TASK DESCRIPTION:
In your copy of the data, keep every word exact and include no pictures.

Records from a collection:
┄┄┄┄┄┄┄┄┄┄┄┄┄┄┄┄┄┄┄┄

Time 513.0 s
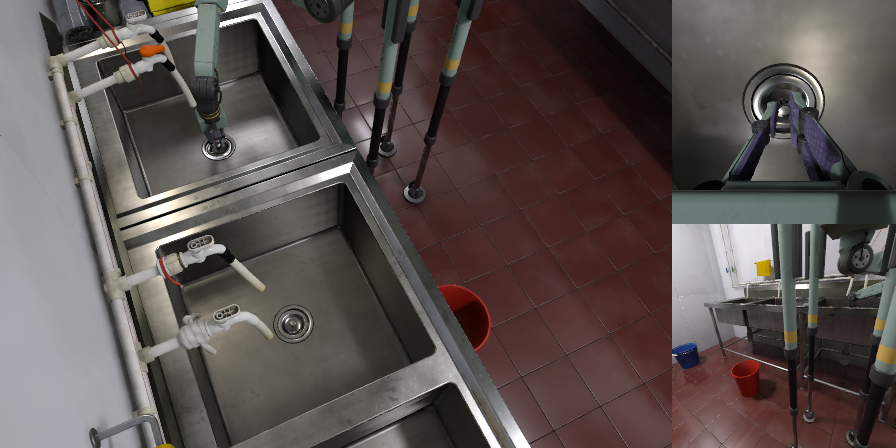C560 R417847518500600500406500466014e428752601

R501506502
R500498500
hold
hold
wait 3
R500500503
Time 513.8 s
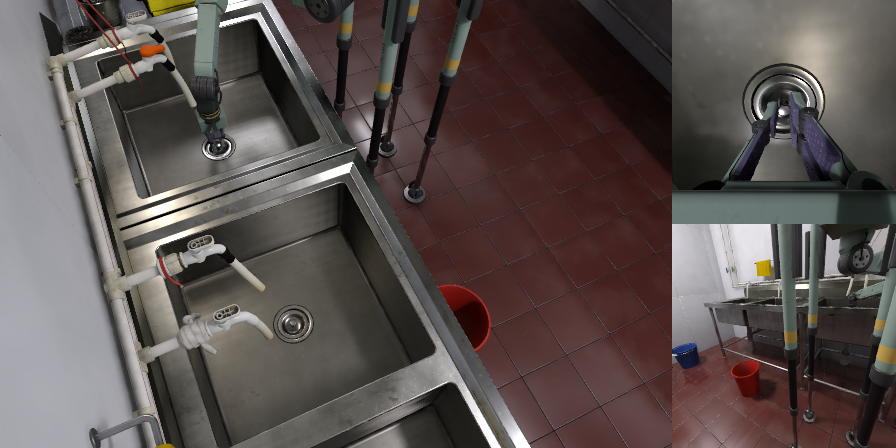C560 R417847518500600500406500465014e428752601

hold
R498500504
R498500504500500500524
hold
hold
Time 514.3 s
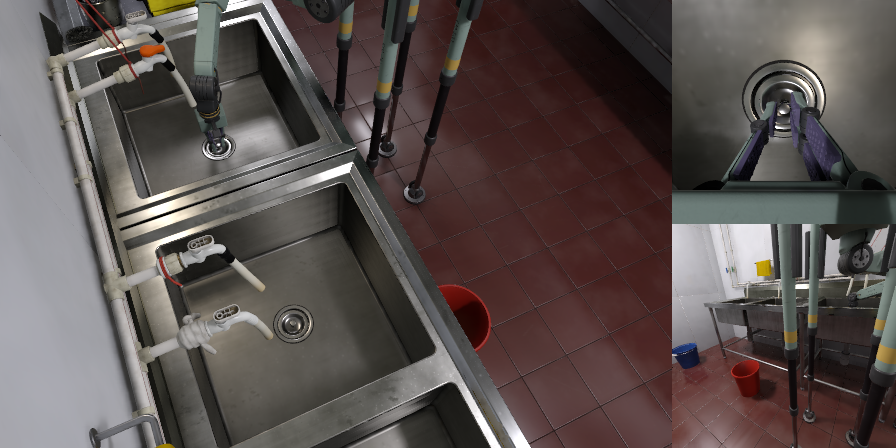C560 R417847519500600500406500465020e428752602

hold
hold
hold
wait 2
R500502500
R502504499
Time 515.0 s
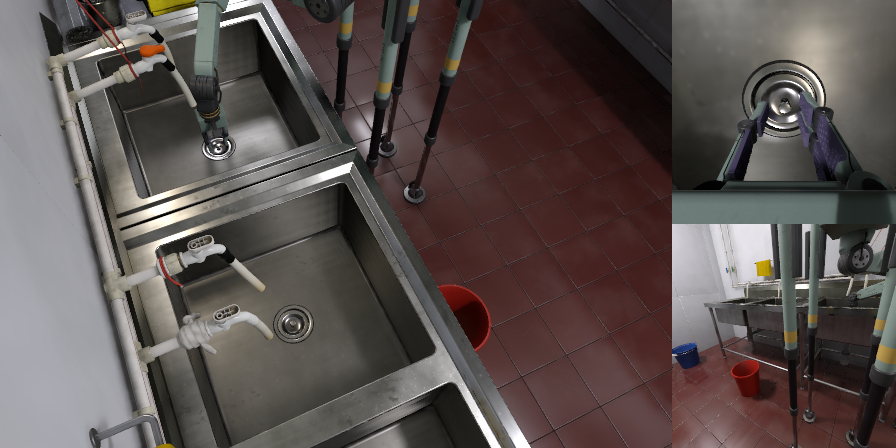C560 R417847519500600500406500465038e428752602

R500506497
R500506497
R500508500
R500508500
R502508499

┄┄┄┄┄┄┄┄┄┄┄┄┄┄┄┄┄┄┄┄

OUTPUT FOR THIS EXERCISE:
Time 513.0 s
C560 R417847518500600500406500466014e428752601

R501506502
R500498500
hold
hold
wait 3
R500500503
Time 513.8 s
C560 R417847518500600500406500465014e428752601

hold
R498500504
R498500504500500500524
hold
hold
Time 514.3 s
C560 R417847519500600500406500465020e428752602

hold
hold
hold
wait 2
R500502500
R502504499
Time 515.0 s
C560 R417847519500600500406500465038e428752602

R500506497
R500506497
R500508500
R500508500
R502508499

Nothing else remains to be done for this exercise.